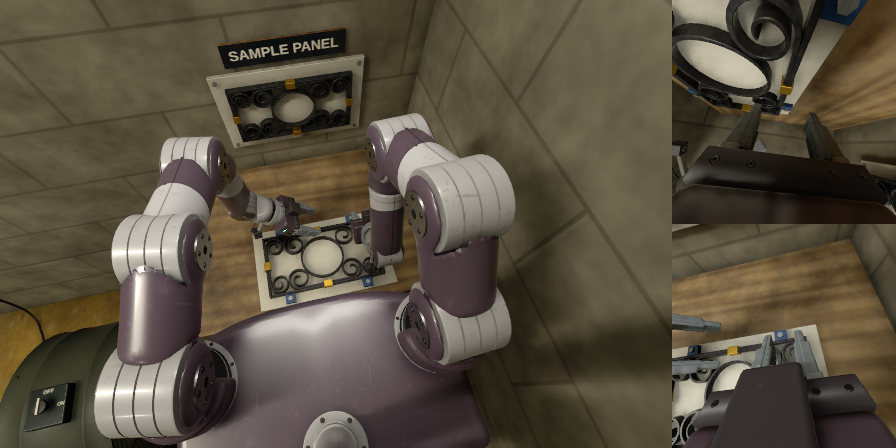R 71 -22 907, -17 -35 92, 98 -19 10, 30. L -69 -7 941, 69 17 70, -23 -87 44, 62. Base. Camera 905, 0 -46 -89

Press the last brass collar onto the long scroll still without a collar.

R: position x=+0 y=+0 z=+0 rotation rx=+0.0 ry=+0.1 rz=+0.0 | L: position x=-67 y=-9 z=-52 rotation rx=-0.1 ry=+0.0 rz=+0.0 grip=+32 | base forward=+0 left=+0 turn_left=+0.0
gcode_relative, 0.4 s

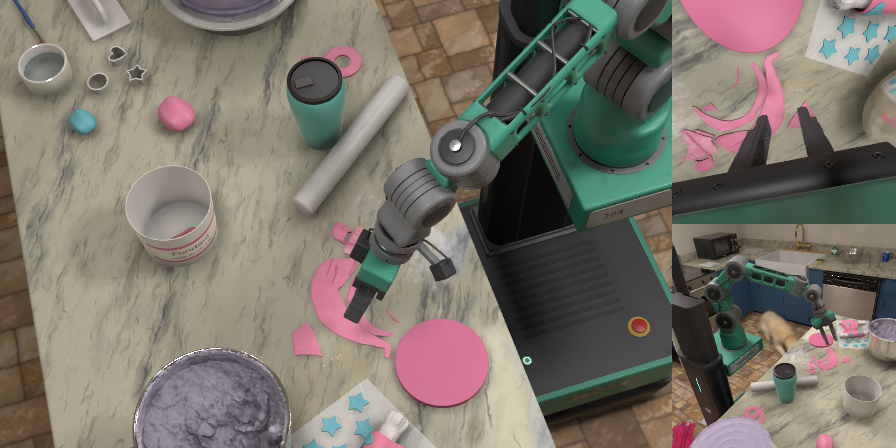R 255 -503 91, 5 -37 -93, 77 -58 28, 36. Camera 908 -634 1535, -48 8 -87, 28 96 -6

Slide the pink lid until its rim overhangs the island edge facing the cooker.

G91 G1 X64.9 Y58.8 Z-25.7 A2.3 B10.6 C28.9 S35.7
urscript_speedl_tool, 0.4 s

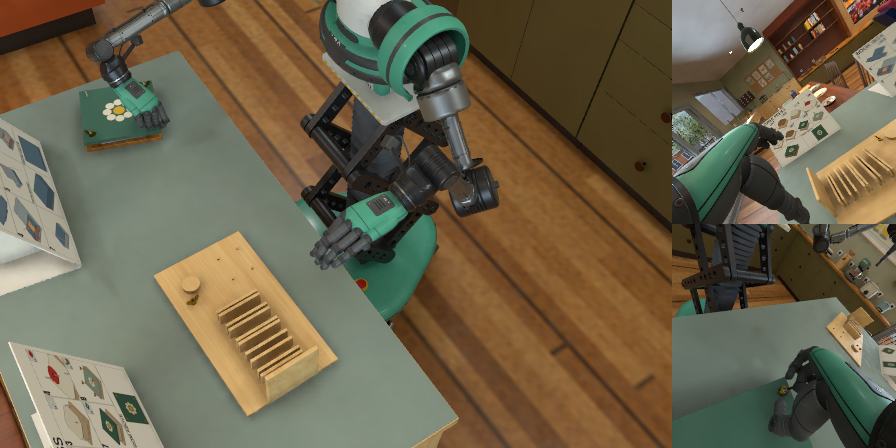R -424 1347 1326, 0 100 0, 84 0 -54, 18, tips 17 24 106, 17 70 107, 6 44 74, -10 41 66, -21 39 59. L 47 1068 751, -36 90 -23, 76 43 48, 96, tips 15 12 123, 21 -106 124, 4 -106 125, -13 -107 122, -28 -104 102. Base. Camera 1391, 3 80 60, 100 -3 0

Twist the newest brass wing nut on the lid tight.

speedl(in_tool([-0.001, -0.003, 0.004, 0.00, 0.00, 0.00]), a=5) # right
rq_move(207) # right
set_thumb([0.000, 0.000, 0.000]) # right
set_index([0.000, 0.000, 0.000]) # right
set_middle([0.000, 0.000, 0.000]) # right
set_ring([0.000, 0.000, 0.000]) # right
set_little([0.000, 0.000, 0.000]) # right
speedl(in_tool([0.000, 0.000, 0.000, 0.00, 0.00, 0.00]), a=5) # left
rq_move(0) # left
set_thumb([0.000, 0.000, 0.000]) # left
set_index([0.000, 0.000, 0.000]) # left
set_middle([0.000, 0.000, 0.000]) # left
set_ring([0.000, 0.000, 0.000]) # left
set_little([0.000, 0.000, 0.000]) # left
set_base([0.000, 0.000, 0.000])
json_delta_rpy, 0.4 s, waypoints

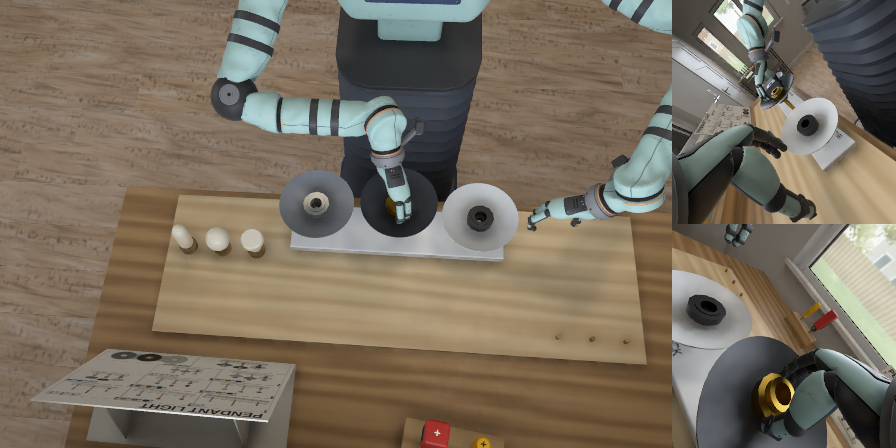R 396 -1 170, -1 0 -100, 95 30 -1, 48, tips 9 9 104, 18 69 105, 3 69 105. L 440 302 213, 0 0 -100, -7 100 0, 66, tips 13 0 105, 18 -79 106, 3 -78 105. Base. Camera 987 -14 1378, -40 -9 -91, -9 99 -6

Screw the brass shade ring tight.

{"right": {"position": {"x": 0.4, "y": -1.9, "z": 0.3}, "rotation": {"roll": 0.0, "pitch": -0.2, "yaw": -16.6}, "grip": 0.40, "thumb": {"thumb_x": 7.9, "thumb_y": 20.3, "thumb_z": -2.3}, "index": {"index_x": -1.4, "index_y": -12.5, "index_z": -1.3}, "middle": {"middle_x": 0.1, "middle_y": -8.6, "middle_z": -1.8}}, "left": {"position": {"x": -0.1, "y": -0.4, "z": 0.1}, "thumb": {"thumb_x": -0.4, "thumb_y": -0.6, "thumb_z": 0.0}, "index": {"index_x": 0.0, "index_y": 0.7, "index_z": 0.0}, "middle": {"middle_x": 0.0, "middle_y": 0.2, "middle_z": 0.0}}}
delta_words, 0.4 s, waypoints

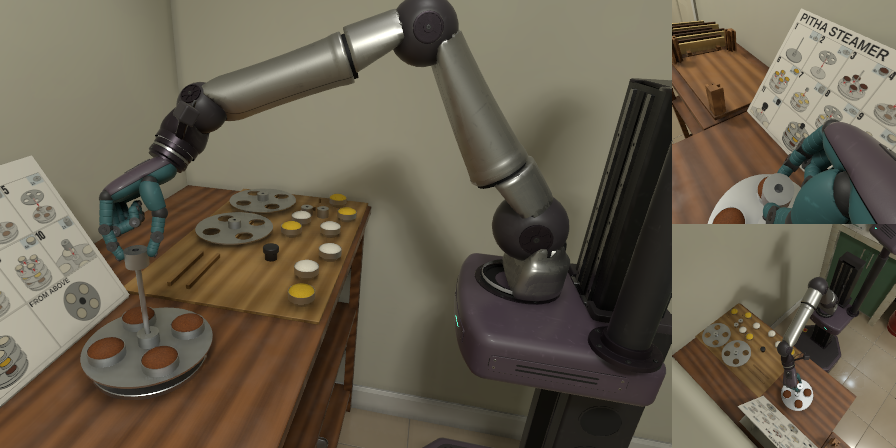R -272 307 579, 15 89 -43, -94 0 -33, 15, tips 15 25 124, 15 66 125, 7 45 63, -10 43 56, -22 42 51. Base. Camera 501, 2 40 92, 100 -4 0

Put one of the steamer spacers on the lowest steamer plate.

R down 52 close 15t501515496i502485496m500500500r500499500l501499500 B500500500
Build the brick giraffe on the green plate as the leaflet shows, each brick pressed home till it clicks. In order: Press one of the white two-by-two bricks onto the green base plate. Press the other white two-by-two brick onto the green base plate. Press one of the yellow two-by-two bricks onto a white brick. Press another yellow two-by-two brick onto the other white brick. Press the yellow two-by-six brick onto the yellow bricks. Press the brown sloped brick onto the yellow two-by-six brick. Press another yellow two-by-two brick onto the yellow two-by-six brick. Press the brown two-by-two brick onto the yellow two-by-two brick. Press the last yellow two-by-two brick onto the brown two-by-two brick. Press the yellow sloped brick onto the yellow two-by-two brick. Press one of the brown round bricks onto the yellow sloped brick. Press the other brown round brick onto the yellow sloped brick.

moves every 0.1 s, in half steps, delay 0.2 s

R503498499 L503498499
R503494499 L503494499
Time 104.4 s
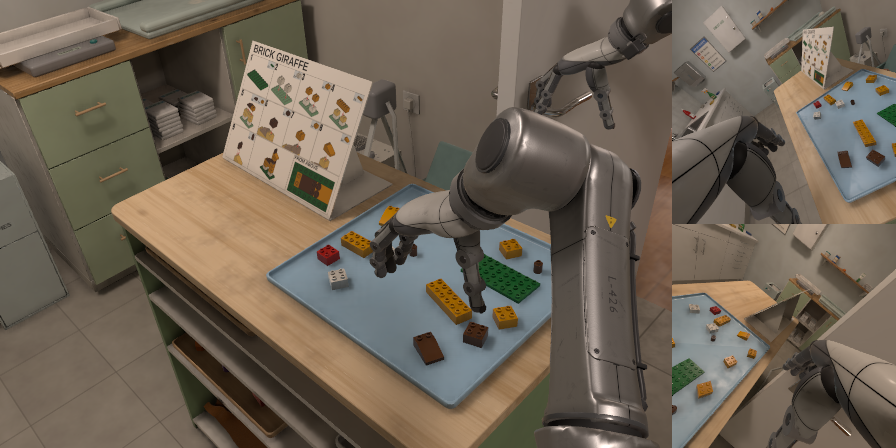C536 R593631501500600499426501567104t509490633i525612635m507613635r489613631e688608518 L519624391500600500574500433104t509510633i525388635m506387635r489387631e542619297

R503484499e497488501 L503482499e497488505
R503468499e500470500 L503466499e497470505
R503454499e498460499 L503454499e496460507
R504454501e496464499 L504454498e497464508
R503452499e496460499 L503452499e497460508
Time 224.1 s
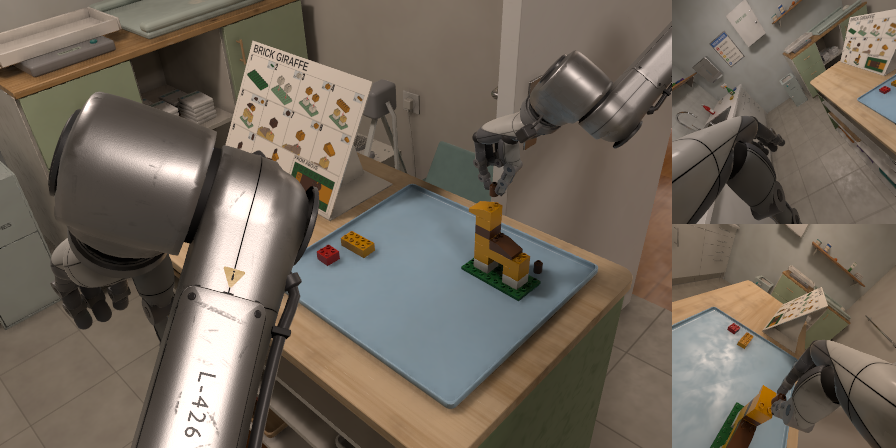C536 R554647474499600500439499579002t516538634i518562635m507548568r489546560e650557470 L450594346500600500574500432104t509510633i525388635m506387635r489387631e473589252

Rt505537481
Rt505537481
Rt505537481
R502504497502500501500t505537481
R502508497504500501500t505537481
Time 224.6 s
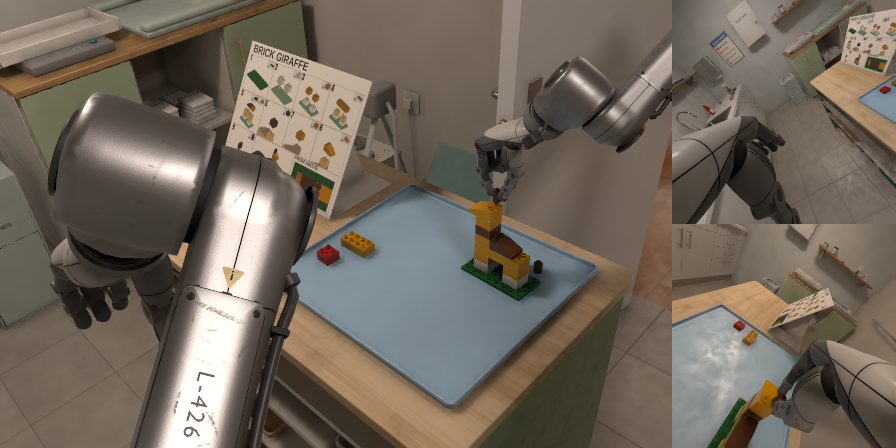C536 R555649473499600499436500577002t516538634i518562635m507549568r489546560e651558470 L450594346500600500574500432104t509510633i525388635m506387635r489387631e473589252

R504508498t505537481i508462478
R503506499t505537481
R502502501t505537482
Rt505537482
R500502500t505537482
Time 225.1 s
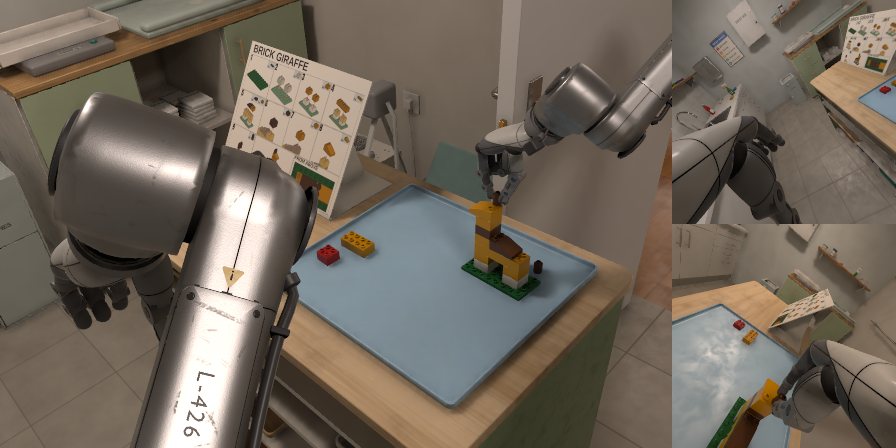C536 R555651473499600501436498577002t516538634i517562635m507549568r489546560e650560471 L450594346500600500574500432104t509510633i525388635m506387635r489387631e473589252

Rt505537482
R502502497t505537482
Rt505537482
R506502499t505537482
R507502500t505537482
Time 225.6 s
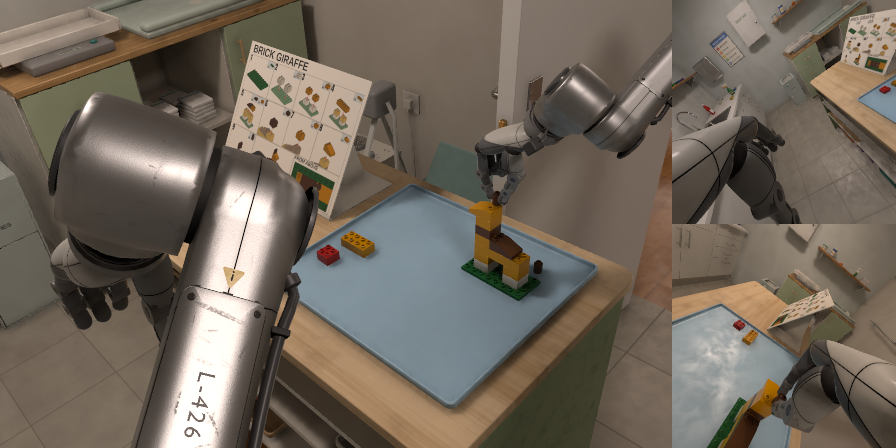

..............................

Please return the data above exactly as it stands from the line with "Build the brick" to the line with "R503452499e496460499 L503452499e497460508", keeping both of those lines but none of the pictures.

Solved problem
Build the brick giraffe on the green plate as the leaflet shows, each brick pressed home till it clicks. In order: Press one of the white two-by-two bricks onto the green base plate. Press the other white two-by-two brick onto the green base plate. Press one of the yellow two-by-two bricks onto a white brick. Press another yellow two-by-two brick onto the other white brick. Press the yellow two-by-six brick onto the yellow bricks. Press the brown sloped brick onto the yellow two-by-six brick. Press another yellow two-by-two brick onto the yellow two-by-six brick. Press the brown two-by-two brick onto the yellow two-by-two brick. Press the last yellow two-by-two brick onto the brown two-by-two brick. Press the yellow sloped brick onto the yellow two-by-two brick. Press one of the brown round bricks onto the yellow sloped brick. Press the other brown round brick onto the yellow sloped brick.

moves every 0.1 s, in half steps, delay 0.2 s

R503498499 L503498499
R503494499 L503494499
Time 104.4 s
C536 R593631501500600499426501567104t509490633i525612635m507613635r489613631e688608518 L519624391500600500574500433104t509510633i525388635m506387635r489387631e542619297

R503484499e497488501 L503482499e497488505
R503468499e500470500 L503466499e497470505
R503454499e498460499 L503454499e496460507
R504454501e496464499 L504454498e497464508
R503452499e496460499 L503452499e497460508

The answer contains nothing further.